(Specifications) A bug in specifications with no direct impact on client implementations
Description
Brief/Intro
RLP serialization is widely used in the Ethereum clients, which provides a standard format for the data transfer between nodes.
In Erigon (https://github.com/erigontech/erigon/ ), the decode RLP of legacy tx misses check the tailing bytes, which allows extra tailing bytes during the RLP decoding. This could possibly be a consensus issue as other Ethereum clients reject such legacy transactions.
func UnmarshalTransactionFromBinary(data []byte, blobTxnsAreWrappedWithBlobs bool) (Transaction, error) {
if len(data) <= 1 {
return nil, fmt.Errorf("short input: %v", len(data))
}
s := rlp.NewStream(bytes.NewReader(data[1:]), uint64(len(data)-1))
var t Transaction
switch data[0] {
case AccessListTxType:
t = &AccessListTx{}
case DynamicFeeTxType:
t = &DynamicFeeTransaction{}
case BlobTxType:
if blobTxnsAreWrappedWithBlobs {
t = &BlobTxWrapper{}
} else {
t = &BlobTx{}
}
case SetCodeTxType:
t = &SetCodeTransaction{}
default:
if data[0] >= 0x80 {
// Tx is type legacy which is RLP encoded
return DecodeTransaction(data)
}
return nil, ErrTxTypeNotSupported
}
if err := t.DecodeRLP(s); err != nil {
return nil, err
}
if s.Remaining() != 0 {
return nil, fmt.Errorf("trailing bytes after rlp encoded transaction")
}
return t, nil
}
However, if it’s the legacy transaction, it calls tx.DecodeRLP(s) to directly decode the legacy transaction, in which the tailing bytes is unchecked.
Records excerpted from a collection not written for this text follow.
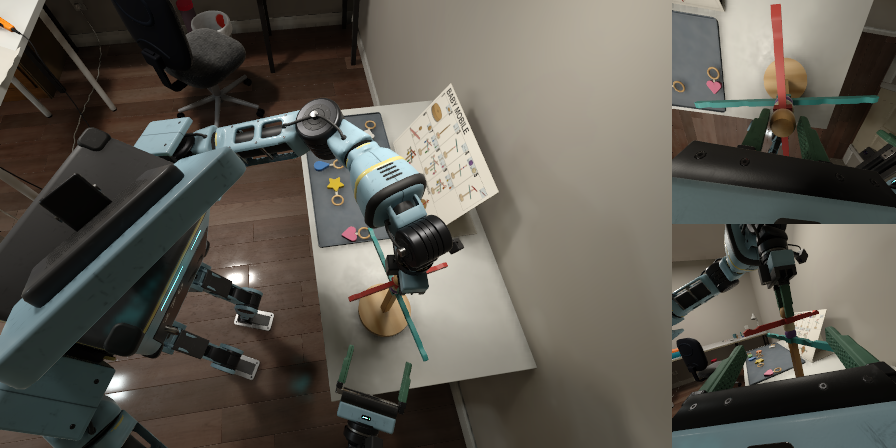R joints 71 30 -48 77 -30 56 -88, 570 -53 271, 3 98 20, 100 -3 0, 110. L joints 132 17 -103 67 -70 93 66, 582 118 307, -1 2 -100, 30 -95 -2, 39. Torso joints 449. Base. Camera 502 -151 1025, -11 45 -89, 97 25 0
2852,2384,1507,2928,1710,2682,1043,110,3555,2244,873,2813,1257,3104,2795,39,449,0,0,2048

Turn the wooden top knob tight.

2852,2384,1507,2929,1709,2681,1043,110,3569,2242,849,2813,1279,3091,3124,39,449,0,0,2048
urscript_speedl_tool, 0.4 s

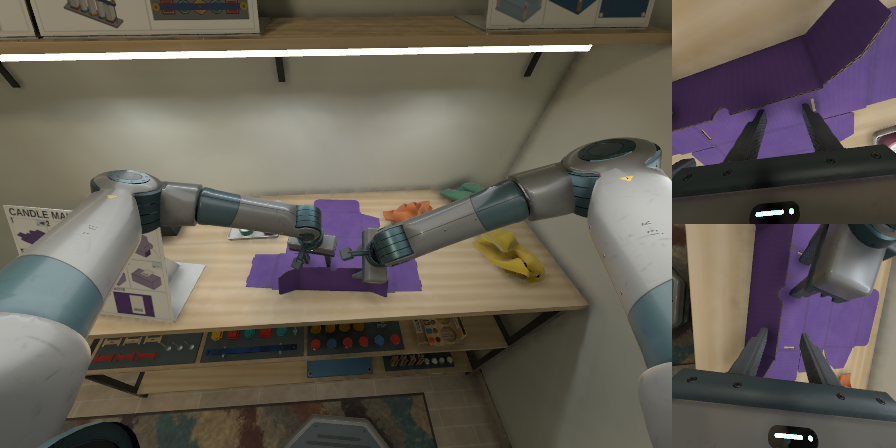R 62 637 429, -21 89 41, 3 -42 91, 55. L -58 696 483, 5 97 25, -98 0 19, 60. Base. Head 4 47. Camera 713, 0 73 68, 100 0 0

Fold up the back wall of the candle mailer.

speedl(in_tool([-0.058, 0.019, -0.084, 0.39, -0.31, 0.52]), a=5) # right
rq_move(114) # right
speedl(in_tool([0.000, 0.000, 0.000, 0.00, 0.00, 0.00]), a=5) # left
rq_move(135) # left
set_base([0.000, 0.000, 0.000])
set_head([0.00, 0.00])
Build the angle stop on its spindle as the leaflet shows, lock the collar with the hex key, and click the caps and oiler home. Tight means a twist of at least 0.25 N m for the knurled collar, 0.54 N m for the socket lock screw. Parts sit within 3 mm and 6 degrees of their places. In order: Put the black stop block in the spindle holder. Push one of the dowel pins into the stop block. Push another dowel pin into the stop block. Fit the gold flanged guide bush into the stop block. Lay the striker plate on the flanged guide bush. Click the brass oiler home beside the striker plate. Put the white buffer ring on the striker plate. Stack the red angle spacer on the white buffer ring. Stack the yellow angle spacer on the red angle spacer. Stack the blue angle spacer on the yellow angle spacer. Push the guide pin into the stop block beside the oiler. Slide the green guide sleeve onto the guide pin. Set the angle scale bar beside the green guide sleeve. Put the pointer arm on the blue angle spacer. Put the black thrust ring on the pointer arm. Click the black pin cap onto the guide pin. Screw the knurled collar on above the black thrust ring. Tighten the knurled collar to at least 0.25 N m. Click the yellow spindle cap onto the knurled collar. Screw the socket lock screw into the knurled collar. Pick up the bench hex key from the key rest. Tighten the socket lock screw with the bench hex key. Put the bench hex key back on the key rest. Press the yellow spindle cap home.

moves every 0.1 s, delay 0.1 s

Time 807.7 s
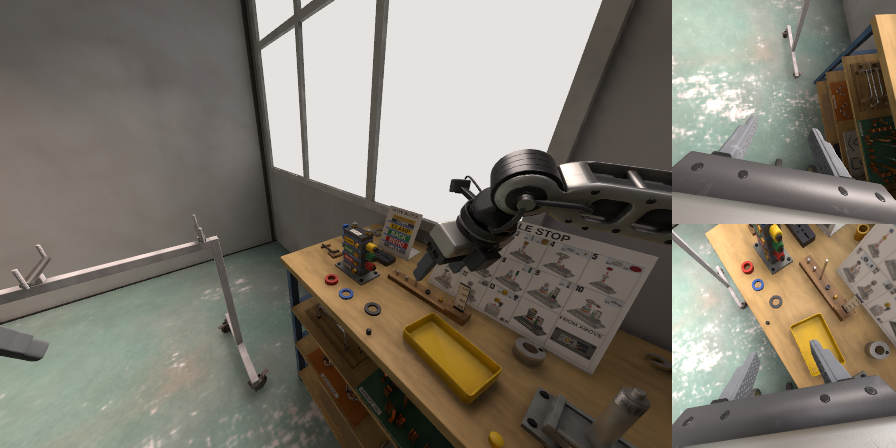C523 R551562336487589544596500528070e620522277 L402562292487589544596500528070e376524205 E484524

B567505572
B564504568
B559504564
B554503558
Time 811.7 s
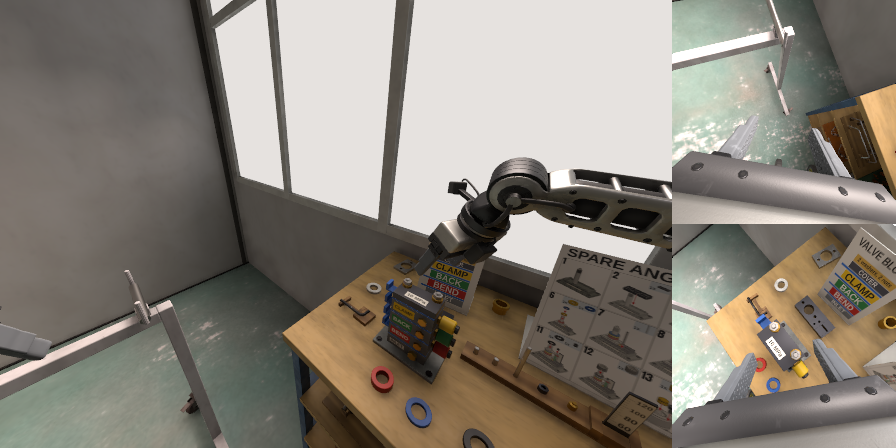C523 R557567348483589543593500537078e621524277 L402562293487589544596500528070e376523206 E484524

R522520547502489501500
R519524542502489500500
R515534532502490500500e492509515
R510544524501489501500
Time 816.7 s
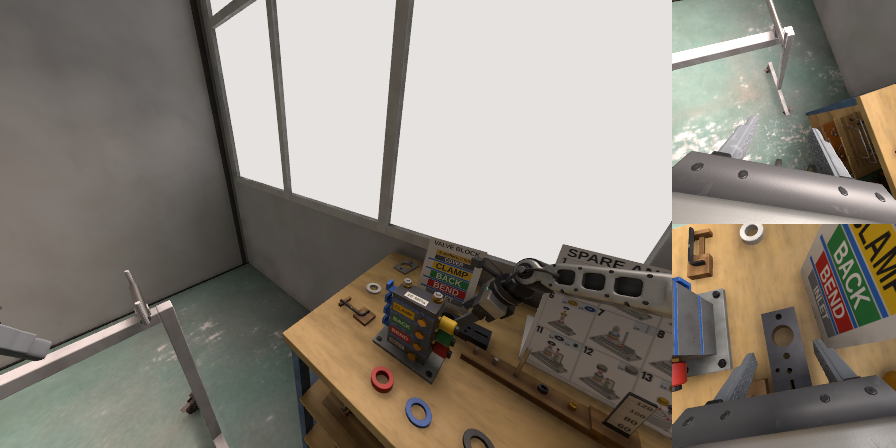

This oversight would allow tailing bytes to sneak into the legacy transaction when calling DecodeRLPTransaction() to decode the legacy transaction.
func (tx *LegacyTx) DecodeRLP(s *rlp.Stream) error {
_, err := s.List()
if err != nil {
return fmt.Errorf("legacy tx must be a list: %w", err)
}
if tx.Nonce, err = s.Uint(); err != nil {
return fmt.Errorf("read Nonce: %w", err)
}
var b []byte
if b, err = s.Uint256Bytes(); err != nil {
return fmt.Errorf("read GasPrice: %w", err)
}
tx.GasPrice = new(uint256.Int).SetBytes(b)
if tx.Gas, err = s.Uint(); err != nil {
return fmt.Errorf("read Gas: %w", err)
}
if b, err = s.Bytes(); err != nil {
return fmt.Errorf("read To: %w", err)
}
if len(b) > 0 && len(b) != 20 {
return fmt.Errorf("wrong size for To: %d", len(b))
}
if len(b) > 0 {
tx.To = &libcommon.Address{}
copy((*tx.To)[:], b)
}
if b, err = s.Uint256Bytes(); err != nil {
return fmt.Errorf("read Value: %w", err)
}
tx.Value = new(uint256.Int).SetBytes(b)
if tx.Data, err = s.Bytes(); err != nil {
return fmt.Errorf("read Data: %w", err)
}
if b, err = s.Uint256Bytes(); err != nil {
return fmt.Errorf("read V: %w", err)
}
tx.V.SetBytes(b)
if b, err = s.Uint256Bytes(); err != nil {
return fmt.Errorf("read R: %w", err)
}
tx.R.SetBytes(b)
if b, err = s.Uint256Bytes(); err != nil {
return fmt.Errorf("read S: %w", err)
}
tx.S.SetBytes(b)
if err = s.ListEnd(); err != nil {
return fmt.Errorf("close tx struct: %w", err)
}
return nil
}
Impact Details
The function DecodeRLPTransaction() has been widely utilized in the Erigon codebase to decode the transactions from block, block body and user’s submitted raw transaction. Since tailing bytes of a transaction is disallowed in other Ethereum clients, it could introduce consensus issues with this flawed decoding function.
References
https://github.com/erigontech/erigon/tree/v2.61.0
Proof of Concept
Proof of Concept
For simplicity, we provide the following unit test to compare two transaction decoding functions, DecodeRLPTransaction() vs UnmarshalTransactionFromBinary().
The test results show that the decoding of this legacy transaction with tailing bytes succeeds with DecodeRLPTransaction() but fails with UnmarshalTransactionFromBinary().
=== RUN TestDecodeRLPTransactionTailing
Unmarshal Tx with UnmarshalTransactionFromBinary() fails: trailing bytes after rlp encoded transaction
Decode RLP of Tx DecodeRLPTransaction() succeeds: 0x74487f78cbc2fd511acd00d2d5ec65d9a19fb8eaad38c33b4e5737d780c7cc60
--- PASS: TestDecodeRLPTransactionTailing (0.00s)
PASS
Process finished with the exit code 0